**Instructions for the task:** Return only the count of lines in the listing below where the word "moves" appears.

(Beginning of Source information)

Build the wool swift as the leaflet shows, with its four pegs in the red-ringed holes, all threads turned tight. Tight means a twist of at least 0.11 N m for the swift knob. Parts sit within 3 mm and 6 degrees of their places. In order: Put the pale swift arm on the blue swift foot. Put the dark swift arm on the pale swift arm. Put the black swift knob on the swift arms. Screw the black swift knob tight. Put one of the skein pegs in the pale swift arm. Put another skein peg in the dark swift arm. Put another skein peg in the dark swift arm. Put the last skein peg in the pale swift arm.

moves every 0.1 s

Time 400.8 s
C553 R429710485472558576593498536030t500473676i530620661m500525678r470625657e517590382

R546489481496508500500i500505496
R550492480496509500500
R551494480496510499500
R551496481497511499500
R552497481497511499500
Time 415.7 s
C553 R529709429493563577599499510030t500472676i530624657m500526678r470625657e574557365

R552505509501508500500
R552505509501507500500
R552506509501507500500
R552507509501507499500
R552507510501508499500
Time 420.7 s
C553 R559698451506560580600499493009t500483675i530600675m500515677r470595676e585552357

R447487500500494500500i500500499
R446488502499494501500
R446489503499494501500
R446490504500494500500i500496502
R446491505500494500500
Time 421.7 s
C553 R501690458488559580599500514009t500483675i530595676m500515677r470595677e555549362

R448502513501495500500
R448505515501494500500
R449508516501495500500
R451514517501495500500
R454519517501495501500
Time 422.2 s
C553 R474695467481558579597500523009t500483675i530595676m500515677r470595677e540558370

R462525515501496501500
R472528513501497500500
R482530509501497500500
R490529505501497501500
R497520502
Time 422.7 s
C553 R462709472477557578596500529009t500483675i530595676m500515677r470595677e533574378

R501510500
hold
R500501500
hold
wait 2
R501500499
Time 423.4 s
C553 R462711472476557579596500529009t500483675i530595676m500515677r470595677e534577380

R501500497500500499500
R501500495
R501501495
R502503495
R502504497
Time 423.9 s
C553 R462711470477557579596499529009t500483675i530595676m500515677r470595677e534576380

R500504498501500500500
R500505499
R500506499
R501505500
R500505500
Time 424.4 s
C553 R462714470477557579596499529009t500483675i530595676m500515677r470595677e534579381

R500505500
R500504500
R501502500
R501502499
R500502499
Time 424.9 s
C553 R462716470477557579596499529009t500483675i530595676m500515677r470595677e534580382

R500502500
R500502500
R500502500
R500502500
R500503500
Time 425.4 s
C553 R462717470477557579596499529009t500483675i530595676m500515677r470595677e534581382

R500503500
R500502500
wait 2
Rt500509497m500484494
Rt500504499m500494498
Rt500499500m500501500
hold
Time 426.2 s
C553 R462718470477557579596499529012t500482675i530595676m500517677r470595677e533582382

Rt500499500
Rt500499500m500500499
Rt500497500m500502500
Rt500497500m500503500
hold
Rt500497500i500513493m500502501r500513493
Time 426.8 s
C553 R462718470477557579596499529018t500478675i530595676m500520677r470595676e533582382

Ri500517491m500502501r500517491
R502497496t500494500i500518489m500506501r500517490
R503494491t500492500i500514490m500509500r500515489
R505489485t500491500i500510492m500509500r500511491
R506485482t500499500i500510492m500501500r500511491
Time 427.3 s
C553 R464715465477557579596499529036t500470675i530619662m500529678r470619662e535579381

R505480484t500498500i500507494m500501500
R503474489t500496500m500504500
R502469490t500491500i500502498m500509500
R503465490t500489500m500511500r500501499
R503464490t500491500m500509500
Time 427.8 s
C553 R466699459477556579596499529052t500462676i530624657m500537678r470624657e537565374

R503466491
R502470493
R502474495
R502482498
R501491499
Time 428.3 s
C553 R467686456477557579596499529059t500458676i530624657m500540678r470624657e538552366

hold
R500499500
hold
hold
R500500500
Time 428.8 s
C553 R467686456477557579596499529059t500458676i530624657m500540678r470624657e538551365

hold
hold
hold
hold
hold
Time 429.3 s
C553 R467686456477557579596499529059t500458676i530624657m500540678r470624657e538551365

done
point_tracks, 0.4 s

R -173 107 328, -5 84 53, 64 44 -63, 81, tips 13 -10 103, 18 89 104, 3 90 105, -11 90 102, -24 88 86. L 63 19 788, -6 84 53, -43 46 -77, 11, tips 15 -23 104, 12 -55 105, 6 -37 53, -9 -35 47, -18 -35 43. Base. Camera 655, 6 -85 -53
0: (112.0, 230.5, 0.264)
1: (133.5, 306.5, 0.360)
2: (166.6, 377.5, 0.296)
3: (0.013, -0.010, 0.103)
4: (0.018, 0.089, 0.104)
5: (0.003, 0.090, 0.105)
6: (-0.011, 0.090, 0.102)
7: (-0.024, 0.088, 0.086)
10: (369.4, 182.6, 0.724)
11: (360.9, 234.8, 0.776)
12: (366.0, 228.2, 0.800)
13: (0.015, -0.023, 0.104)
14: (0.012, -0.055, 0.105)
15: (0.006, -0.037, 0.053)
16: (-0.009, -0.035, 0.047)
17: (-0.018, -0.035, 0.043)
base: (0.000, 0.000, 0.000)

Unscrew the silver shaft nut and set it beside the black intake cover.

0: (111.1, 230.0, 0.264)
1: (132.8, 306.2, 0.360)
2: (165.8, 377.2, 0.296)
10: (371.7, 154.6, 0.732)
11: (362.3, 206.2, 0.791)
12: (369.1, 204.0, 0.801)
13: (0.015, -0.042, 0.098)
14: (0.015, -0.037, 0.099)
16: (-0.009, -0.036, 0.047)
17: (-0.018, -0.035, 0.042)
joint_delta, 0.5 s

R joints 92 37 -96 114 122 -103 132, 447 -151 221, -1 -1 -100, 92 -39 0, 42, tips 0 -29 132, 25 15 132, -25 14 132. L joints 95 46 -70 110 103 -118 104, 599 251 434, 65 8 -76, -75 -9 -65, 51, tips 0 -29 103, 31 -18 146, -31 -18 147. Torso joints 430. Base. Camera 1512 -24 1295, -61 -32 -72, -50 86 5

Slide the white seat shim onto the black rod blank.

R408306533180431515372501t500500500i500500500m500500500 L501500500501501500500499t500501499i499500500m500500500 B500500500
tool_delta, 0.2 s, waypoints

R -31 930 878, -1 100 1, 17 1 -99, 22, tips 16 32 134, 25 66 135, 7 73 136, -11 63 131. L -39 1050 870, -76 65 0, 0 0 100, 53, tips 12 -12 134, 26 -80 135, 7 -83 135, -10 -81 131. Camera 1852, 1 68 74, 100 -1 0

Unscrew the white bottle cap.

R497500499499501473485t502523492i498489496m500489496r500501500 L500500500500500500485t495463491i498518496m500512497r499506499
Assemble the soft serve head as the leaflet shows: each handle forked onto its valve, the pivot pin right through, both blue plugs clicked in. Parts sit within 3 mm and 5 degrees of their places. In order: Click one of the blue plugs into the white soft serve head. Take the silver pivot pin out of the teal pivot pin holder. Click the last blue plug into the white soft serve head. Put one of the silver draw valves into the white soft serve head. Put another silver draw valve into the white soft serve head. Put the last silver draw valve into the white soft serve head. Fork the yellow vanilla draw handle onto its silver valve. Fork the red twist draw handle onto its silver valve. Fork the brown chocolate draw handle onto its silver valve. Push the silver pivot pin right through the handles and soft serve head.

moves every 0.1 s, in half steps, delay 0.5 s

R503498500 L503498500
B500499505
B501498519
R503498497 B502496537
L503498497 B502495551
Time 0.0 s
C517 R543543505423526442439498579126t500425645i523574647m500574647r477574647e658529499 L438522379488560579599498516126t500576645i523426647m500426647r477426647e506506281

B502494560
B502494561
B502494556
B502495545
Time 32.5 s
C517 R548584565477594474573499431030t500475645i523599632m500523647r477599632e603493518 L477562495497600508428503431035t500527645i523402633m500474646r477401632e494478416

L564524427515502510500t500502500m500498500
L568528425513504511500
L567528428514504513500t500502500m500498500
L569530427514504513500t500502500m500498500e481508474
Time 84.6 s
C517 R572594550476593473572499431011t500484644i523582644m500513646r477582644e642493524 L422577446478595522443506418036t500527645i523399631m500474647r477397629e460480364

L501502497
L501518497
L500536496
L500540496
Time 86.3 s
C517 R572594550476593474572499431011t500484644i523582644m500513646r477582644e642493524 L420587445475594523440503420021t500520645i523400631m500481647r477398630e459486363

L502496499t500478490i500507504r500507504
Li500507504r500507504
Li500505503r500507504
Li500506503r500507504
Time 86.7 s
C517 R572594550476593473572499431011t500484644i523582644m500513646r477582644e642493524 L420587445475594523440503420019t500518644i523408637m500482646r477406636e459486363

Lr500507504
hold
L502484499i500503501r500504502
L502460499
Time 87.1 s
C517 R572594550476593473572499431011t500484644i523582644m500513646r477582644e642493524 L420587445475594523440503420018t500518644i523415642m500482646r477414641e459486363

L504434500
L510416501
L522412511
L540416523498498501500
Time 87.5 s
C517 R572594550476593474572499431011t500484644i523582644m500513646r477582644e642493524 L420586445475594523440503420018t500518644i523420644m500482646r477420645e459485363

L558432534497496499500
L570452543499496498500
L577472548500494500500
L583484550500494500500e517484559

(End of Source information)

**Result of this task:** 2